Federal energy officials say there is little they can do to alleviate the effects of the coal strike, which now threatens to throw hundreds of thousands of people out of work in America's industrial heartland in the next few weeks.

Following a series of weekend meetings with federal, state and utility officials, energy Under Secretary John F. O'Leary said yesterday if the strike goes on much longer, that despite government efforts it "will have a major impact on umemployment and industrial activity in the ninestate region dependent on union coal."

Ohio, Pennsylvania and Indiana so far face the most serious problems.

Sen. John Glenn (D-Ohio) said over the weekend that from 500,000 to 700,000 workers could be forced off their jobs in Ohio over the next two or three weeks because of the strike. "We have a lot of desperate people out there in Ohio, and I'm not sure this has come across yet," Glenn said. Last year Ohio was severely affected by crippling natural gas shortage and the record winter cold snap.

Officials point to actions they can take, such as forcing the allocation of coal from one area to another, ordering utilities to share electricity, and helping states monitor coal stockpiles to help officials decide when they must order curtailments.

However, there are limitations to each of these steps.

"Coal allocation sounds delightful," O'Leary said of the Energy Department's standby plans to move coal from one utility plant to another, "but the problems of getting it from here to there are overwhelming."

Coal is not an interchangeable fuel such as oil or natural gas; utility boilers are designed to burn particular grades of coal, and what burns efficiently in one boiler may not in another. Most utilities have conveyor systems that will move coal in only one direction - onto the stockpile, not off.

Another problem, whether or not coal is moved from one plant to another, is that coal at the bottom of stockpile is wet mixed with dirt often partially oxidized. Thus it usually has a lower heat content.
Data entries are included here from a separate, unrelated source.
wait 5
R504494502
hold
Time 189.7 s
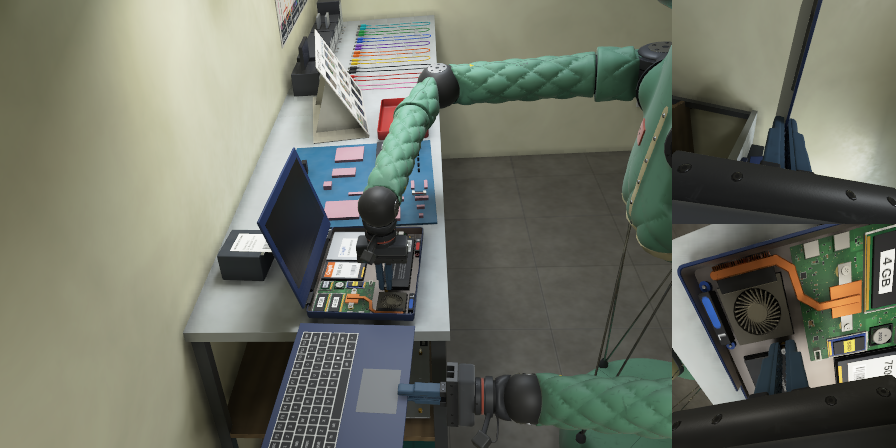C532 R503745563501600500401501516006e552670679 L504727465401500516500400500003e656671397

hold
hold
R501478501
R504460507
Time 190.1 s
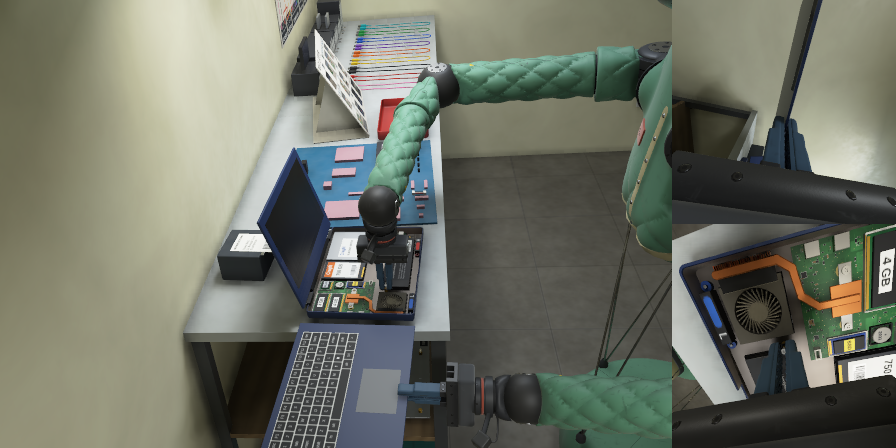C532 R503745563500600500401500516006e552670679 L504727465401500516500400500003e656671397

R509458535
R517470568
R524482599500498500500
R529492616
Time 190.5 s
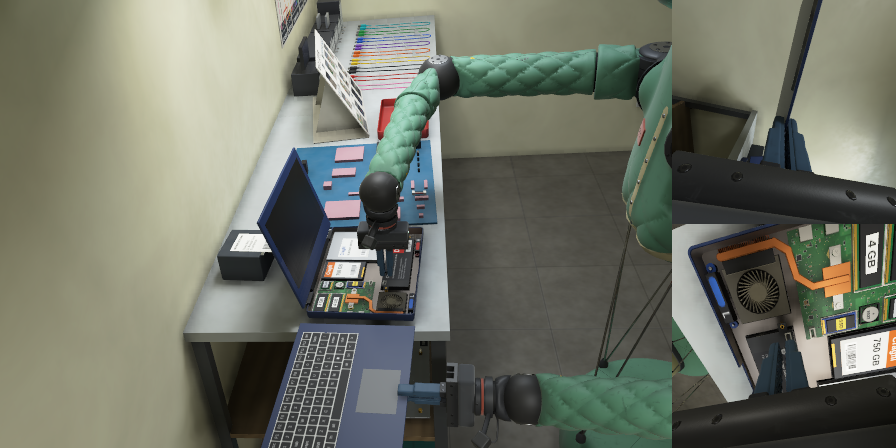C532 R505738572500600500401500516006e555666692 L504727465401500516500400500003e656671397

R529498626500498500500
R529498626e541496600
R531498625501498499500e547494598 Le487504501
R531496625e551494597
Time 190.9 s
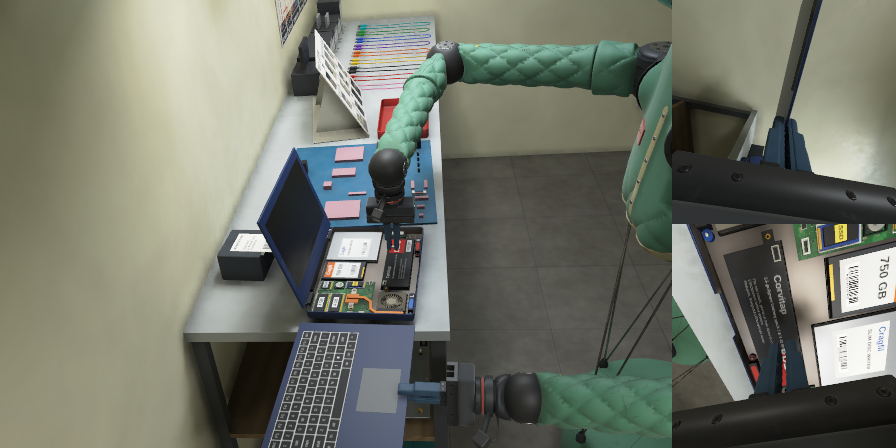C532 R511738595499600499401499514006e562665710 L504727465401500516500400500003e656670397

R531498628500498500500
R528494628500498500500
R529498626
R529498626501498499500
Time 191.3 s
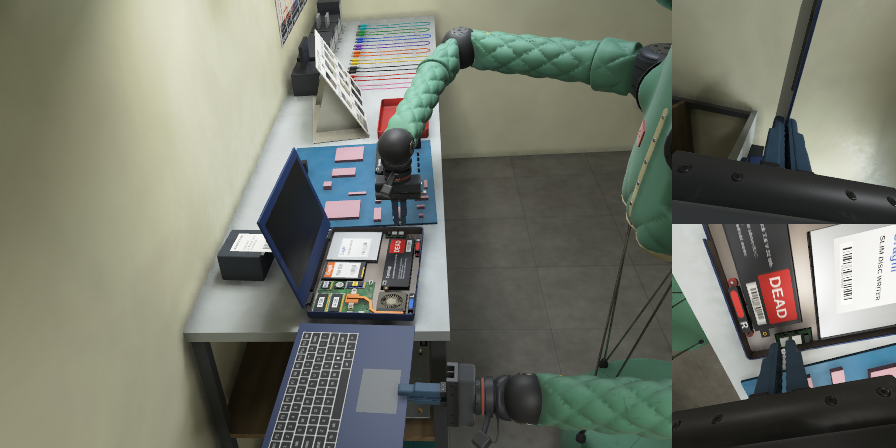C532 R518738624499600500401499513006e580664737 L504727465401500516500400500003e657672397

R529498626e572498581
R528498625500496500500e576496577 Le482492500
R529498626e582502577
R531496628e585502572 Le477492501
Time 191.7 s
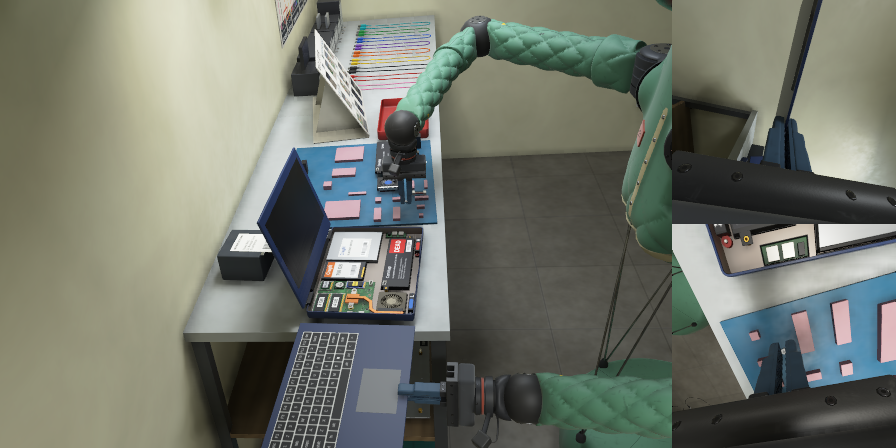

David Bardin, head of DOE's coal strike task force, said utilities in Ohio, Pennsylvania and Indiana with between 26 and 50 days' supply face the greatest problems.

"Some of these utilities are going to be in mandatory power cutbacks to industrial customers one after another," he said, adding that the first curtailments will probably come within two weeks.

Once the strike is settled, DOE experts say, it will take three weeks before supplies are moving at normal rates from the mines into utility boilers. With a minimum of 10 days required before the United Mine Workers could ratify a new contract, and the talks deadlocked, at least some curtailments are nearly inevitable.

There are also problems with utilities' sharing power. While DOE can call on the Federal Energy Regulatory Commission to issue emergency orders to force such shifts, utilities with fuel lack the generating capacity to make up a massive shortage.

In addition, most Eastern utilities are operating at a high percentage of their capacity now because of the cold weather, and additional power would have to come from their least efficient generators. This makes the additional electricity very expensive, a cost that would have to be borne by the utility asking for it. Regulators in power-short states, therefore, have been reluctant to permit widespread sharing.

Finally, while state and federal officials have been working together to monitor declining coal stocks, the decision to order curtailments by industrial users must be made by state authorities - and so far they have not been willing to do so.

Last Friday Duquesne Power and Light Co. of Pittsburgh, which is now down to about a 25-day supply, asked the Pennsylvania Public Utility Commission to allow a 25 percent mandatory curtailment starting Tuesday. Gov. Milton J. Shapp, however, has not declared a state of emergency and the commission thus far has not approved the utility's request for curtailments.

Aside from Duquesne Power, DOE officials are closely watching Indiana Gas and Electric Co., which last Friday reported it had a 39-day supply, and Columbus and Southern Ohio Power Co., which has a 45-day supply, some of which is frozen.

O'Leary has dispatched federal power experts to Canton, Ohio, to monitor the power supply in the center of the region dependent on coal for 90 percent of its electrical power.

DOE has also cut back electrical power at a high energy physics test facility near Chicago, and is working with the Defense Department to cut back military use of electrical power in the northcentral region of the country.

"We will be seriously stretched if the strike continues much longer," O'Leary said, adding, "we are doing all we can."